Police discovered a murder on November 24, 1981; the only evidence found was a palm print. On January 22, 1982, an informer implicated Zola Blair and her family in the murder. Comparison of the palm prints of other family members with the print found at the scene of the crime failed to produce a match; defendant's print was not in the police file. On January 23, Detective Lauffer requested that defendant be picked up for homicide but did not ask for a homicide arrest or search warrant because he believed there was not enough evidence to support a warrant. The police then learned that she was the subject of an outstanding city warrant for a traffic violation. On February 5, 1982, police arrested defendant at her home, took her to the homicide unit, booked her on a charge of homicide, and took her palm and finger prints. Later that day, she was questioned about the homicide. After the interrogation, the officer requested that her palm print be compared with that taken from the crime scene. She was detained for homicide overnight and released at 10:45 a.m. the next day. Fourteen minutes later she was booked on the municipal court parking warrant. At 12:55 p.m., she posted bond on the traffic violation and was released.

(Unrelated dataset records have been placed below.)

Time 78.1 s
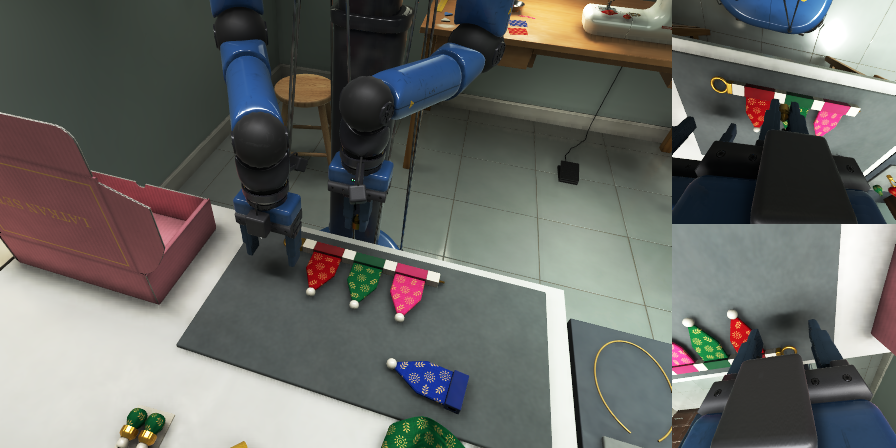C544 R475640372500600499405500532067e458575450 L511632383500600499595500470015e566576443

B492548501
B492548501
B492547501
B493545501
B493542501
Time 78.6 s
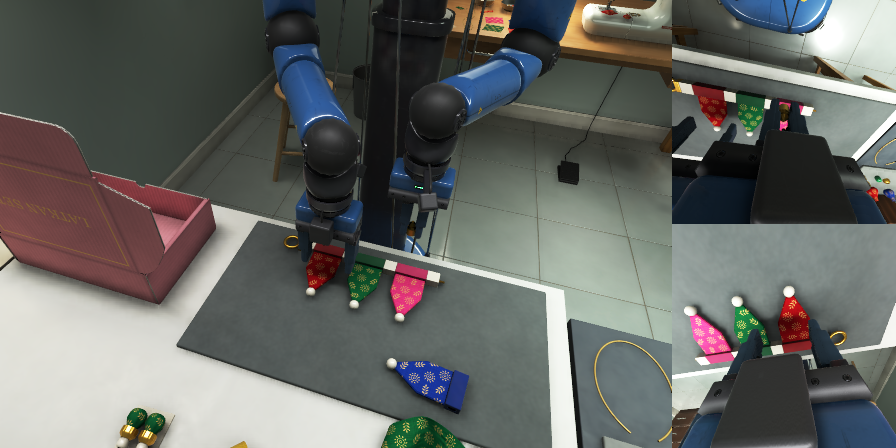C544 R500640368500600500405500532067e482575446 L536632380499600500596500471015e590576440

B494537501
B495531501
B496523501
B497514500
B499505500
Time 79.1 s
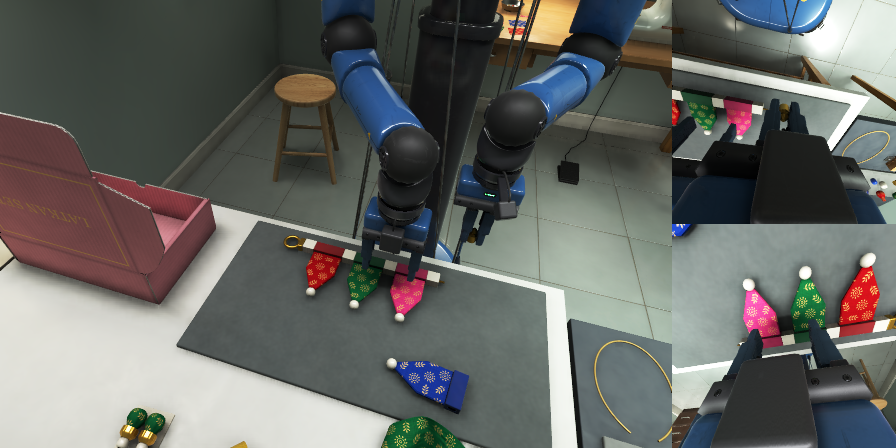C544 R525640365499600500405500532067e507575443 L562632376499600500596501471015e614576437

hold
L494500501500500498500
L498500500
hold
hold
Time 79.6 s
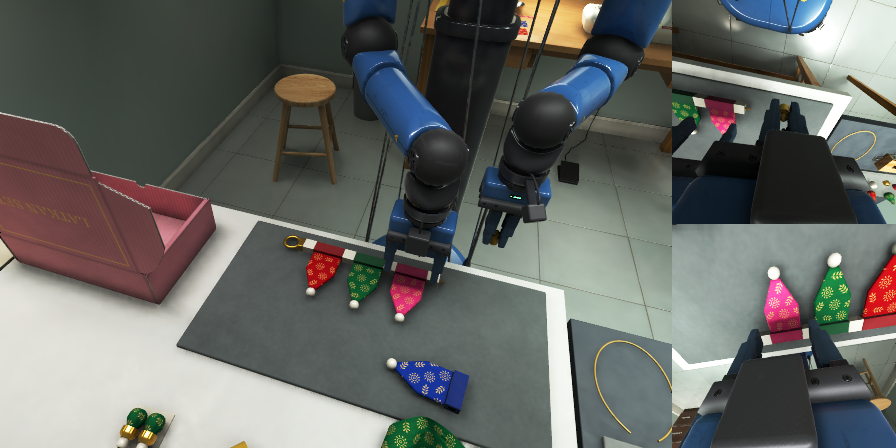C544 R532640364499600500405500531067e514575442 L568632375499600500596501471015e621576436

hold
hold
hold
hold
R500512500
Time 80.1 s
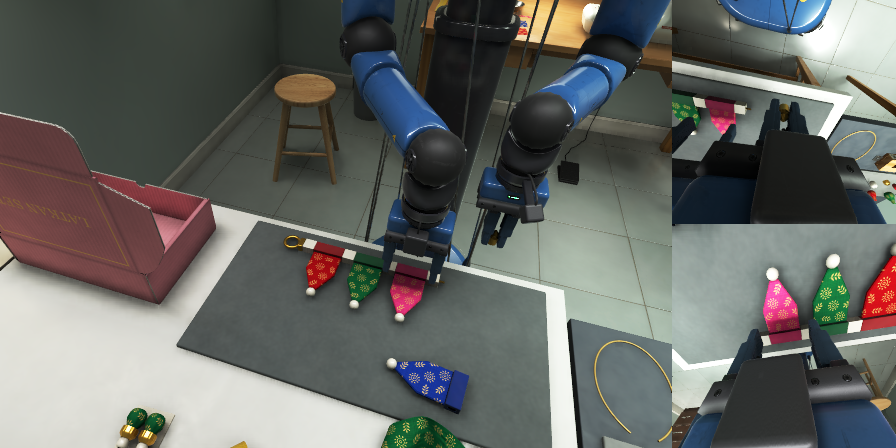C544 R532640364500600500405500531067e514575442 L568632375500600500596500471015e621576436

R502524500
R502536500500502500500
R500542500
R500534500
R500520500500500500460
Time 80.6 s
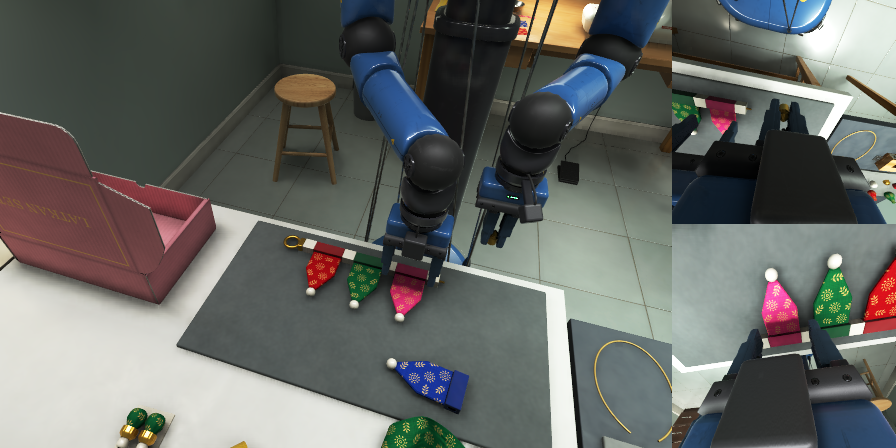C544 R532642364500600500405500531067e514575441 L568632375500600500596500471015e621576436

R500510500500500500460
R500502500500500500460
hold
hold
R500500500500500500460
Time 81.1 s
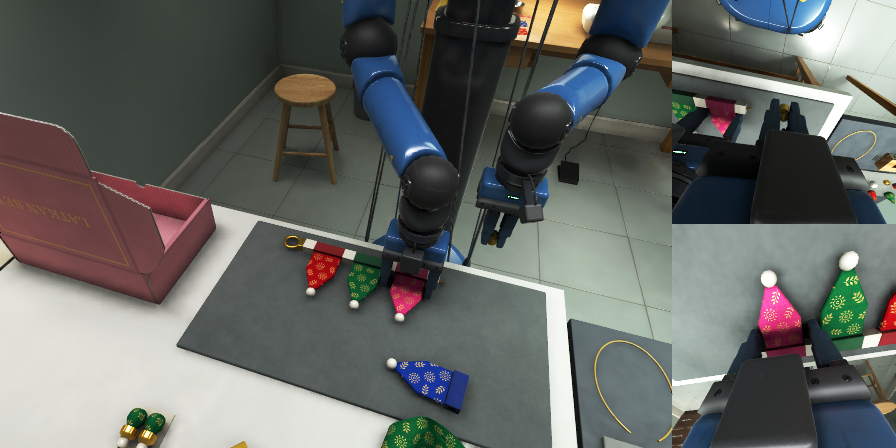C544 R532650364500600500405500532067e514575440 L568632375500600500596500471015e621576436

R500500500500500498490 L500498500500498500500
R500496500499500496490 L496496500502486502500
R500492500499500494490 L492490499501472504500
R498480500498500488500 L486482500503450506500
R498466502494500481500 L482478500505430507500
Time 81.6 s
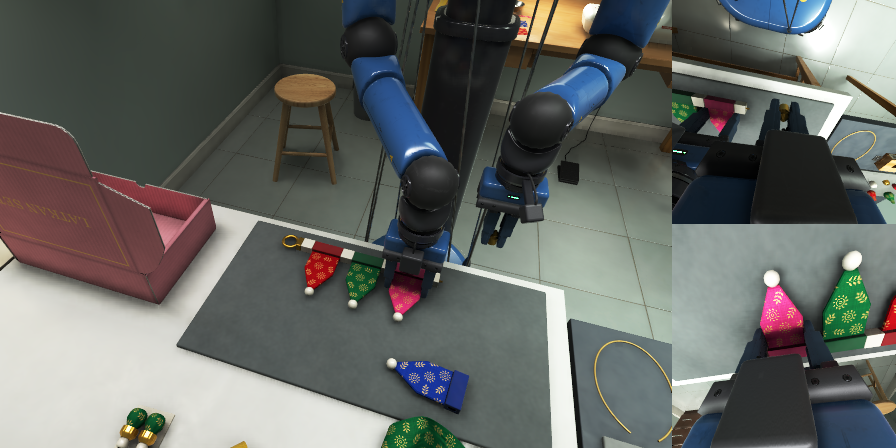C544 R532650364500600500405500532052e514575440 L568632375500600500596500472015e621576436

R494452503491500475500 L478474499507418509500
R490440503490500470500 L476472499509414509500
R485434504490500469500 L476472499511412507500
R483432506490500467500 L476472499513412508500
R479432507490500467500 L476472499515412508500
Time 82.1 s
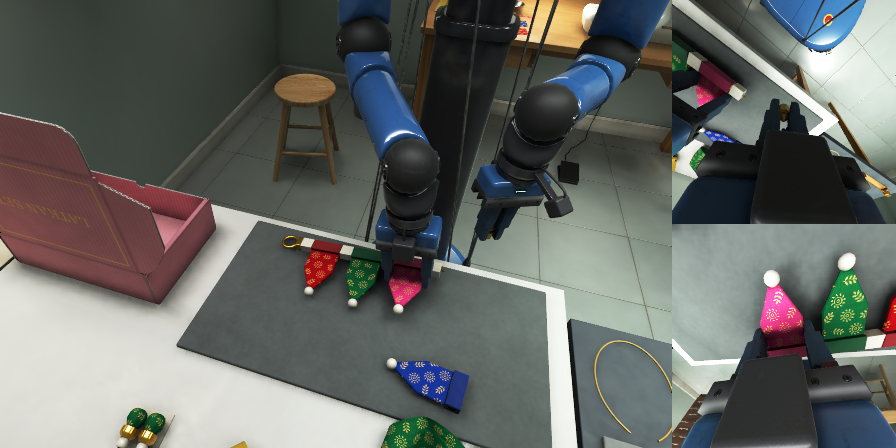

On February 8, 1982, upon learning that defendant's print matched the print found at the scene of the crime, police sought and received an arrest warrant on the homicide. She was arrested at 5:30 p.m. on that day and booked shortly thereafter. During an interrogation that began at 6:15 p.m., officers confronted her with evidence of the matching prints and obtained inculpatory statements.

For reversal the State contends that once a legal basis for an arrest exists--in this case the outstanding traffic warrant--the subjective motives of the police become irrelevant; therefore, defendant was in lawful custody pursuant to the parking violation warrant when fingerprinted, and the prints obtained then, as well as the statements that followed, are admissible. Respondent argues that the trial court correctly found that she was not in lawful custody because the arrest was but a pretext for a search; and that the palm print and statements obtained on February 5, 1982, are inadmissible as products of an illegal detention, and the February 8th statements are also inadmissible as the "fruit" of the illegally seized palm print. Appellant counters that even if "seizure" of the palm print was illegal, this does not render the later statement inadmissible.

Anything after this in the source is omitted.